派遣社員側も契約期間中に退職することはできません。職業選択の自由は憲法でも認められていますが、派遣社員は一定の契約期間労働することを前提に雇用されているため、契約更新のタイミングで退職する必要があります。

ただし、例外として以下の場合などに限っては契約期間中でも退職が可能です。

  • 契約内容と仕事内容に隔たりがある
  • 持病が急に悪化した
  • やむを得ない事情により引っ越すことになった

契約内容と仕事内容に隔たりがある

派遣社員と派遣先企業は契約の内容に準じて雇用されています。契約内容と実態が異なる場合は派遣先企業が責務を果たしていないことになるため、退職することが可能です。

「契約内容に記載された仕事内容と違う」「労働時間が契約内容に比べて長い」このような場合は派遣会社に相談してください。

持病が急に悪化した

持病が悪化して労働が困難になった場合は退職が可能です。ただし、判明している持病については、契約時にあらかじめ告知しておきましょう。持病を隠したまま契約を結ぶと、経歴詐称に該当する可能性があります。

ちなみに急に病気が発覚し、それまで通り働けなくなった場合も、やむを得ない事情と認められ退職は打倒と判断されることが多いです。

やむを得ない事情により引っ越すことになった

「親が事故に遭い介護が必要になった」「夫の転勤が決まった」など引っ越しが発生した場合は、その職場で派遣社員として勤務を続けることができないので、退職が認められます。

しかし、あくまでやむを得ない事情である必要があり、単に「引っ越したいから」という理由では退職は認められません。

契約満了後は失業保険が適用される場合がある

派遣社員が契約満了した場合は、失業保険を受け取れる場合があります。

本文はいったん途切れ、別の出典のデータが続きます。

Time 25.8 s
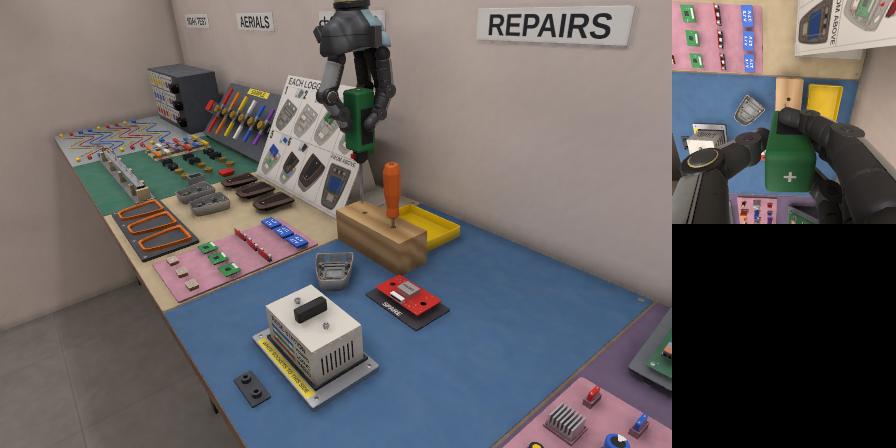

失業保険を受け取るためには、以下の条件を満たしていなくてはいけません。

  • 失業日から2年前の間に通算で12ヵ月以上の被保険者期間がある
  • ハローワークで失業保険の手続きを行っており、再就職のために活動をしている

派遣社員は社会保険に加入しているケースが多いため、上記の条件を満たすことは難しくありません。ハローワークと並行して派遣会社から新しい派遣先を探している場合も、失業保険は適用されます。

派遣社員の失業保険についてはこちらのコラムでより詳しく解説しております。良ければ合わせてご覧ください。

派遣で失業保険を受給するには?会社都合と自己都合の違い

派遣社員でも産休や育休は取得可能

派遣社員であっても産休や育休を取得可能です。取得する場合は派遣先企業に伝えるのはもちろんですが、派遣会社にも連絡の必要があることを忘れないようにしましょう。

同様に有休も取得可能です。取得できる時期については、派遣先企業によって異なるため、事前に相談するようにしてください。

派遣の契約期間に関するルールは多い

派遣の契約期間に関して定められているルールは多く、働いている派遣社員も知らないケースがあります。ずっと同じ会社で働き続けられると思っていたら、3年ルールによって派遣先が変更になったという方も少なくありません。

事前に派遣に関するルールについては理解を深めておき、派遣先変更に備えて心構えをしておきましょう。同じ派遣先で雇用され続けたい場合は、正社員への転換や無期雇用契約の締結などのために動き始めましょう。